Metabolic dysfunction is increasingly recognized as a central feature of HFpEF, impacting myocardial energy production, substrate utilization and overall cellular function.

Impaired fatty acid oxidation: The myocardium primarily relies on fatty acid oxidation for ATP production. In HFpEF, metabolic flexibility is reduced, with impaired fatty acid oxidation and a shift towards glucose utilization. This metabolic shift is inefficient, leading to energy depletion and contractile dysfunction.

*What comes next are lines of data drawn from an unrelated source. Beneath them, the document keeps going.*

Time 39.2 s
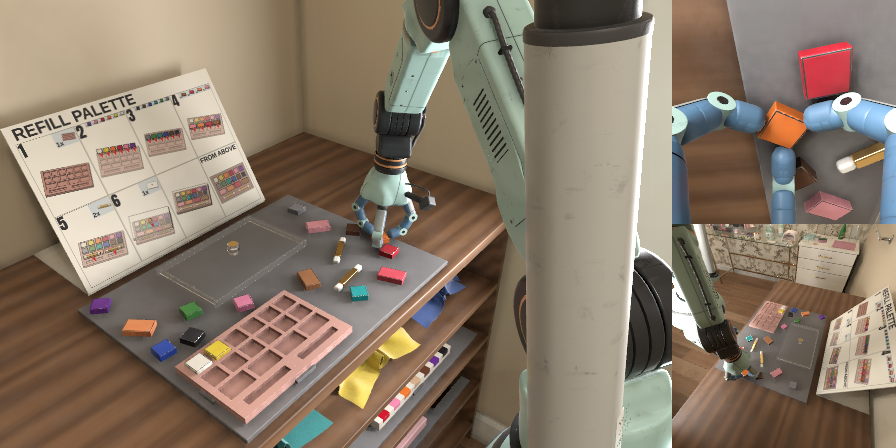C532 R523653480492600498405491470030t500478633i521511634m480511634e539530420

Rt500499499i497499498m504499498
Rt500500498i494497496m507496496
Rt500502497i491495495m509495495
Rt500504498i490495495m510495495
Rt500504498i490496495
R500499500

Insulin resistance: Common in HFpEF patients with comorbid diabetes or obesity, insulin resistance impairs glucose uptake and metabolism. Hyperinsulinemia promotes lipid accumulation and lipotoxicity, further compromising myocardial function.

Altered AMP-Activated Protein Kinase (AMPK) signaling: AMPK is a key regulator of cellular energy homeostasis. In HFpEF, AMPK activity is often reduced, impairing mitochondrial biogenesis and function, fatty acid oxidation and glucose uptake.

Lipotoxicity: Accumulation of toxic lipid intermediates, such as ceramides and diacylglycerol, occurs in the myocardium of HFpEF patients. These lipotoxic molecules induce mitochondrial dysfunction, oxidative stress and apoptosis.

Therapeutic implications

Understanding the myocardial chemical modifications in HFpEF opens avenues for targeted therapies aimed at mitigating these pathophysiological processes.

Antioxidants: Targeting oxidative stress through antioxidants or mitochondrial protective agents holds promise. Compounds like coenzyme Q10, N-acetylcysteine and mitochondria-targeted antioxidants (e.g., MitoQ) may reduce ROS production and improve myocardial function.

Anti-inflammatory agents: Modulating inflammation through cytokine inhibitors (e.g., TNF-α inhibitors), immune cell targeting or anti-inflammatory peptides (e.g., interleukin-1 receptor antagonist) may alleviate myocardial inflammation and fibrosis.

Anti-fibrotic therapies: Agents targeting TGF-β signaling, MMP activity or AGE formation may reduce fibrosis and ECM remodeling. For instance, pirfenidone and N-acetylcysteine have shown anti-fibrotic effects in preclinical models.

Conclusion

HFpEF is a complex and multifactorial condition with diverse myocardial chemical modifications contributing to its pathophysiology. Oxidative stress, inflammation, ECM remodeling and metabolic alterations are key processes driving myocardial dysfunction in HFpEF. Advances in understanding these mechanisms offer promising therapeutic targets, aiming to alleviate the burden of this challenging condition. Future research should continue to explore these pathways, seeking novel interventions to improve outcomes for HFpEF patients.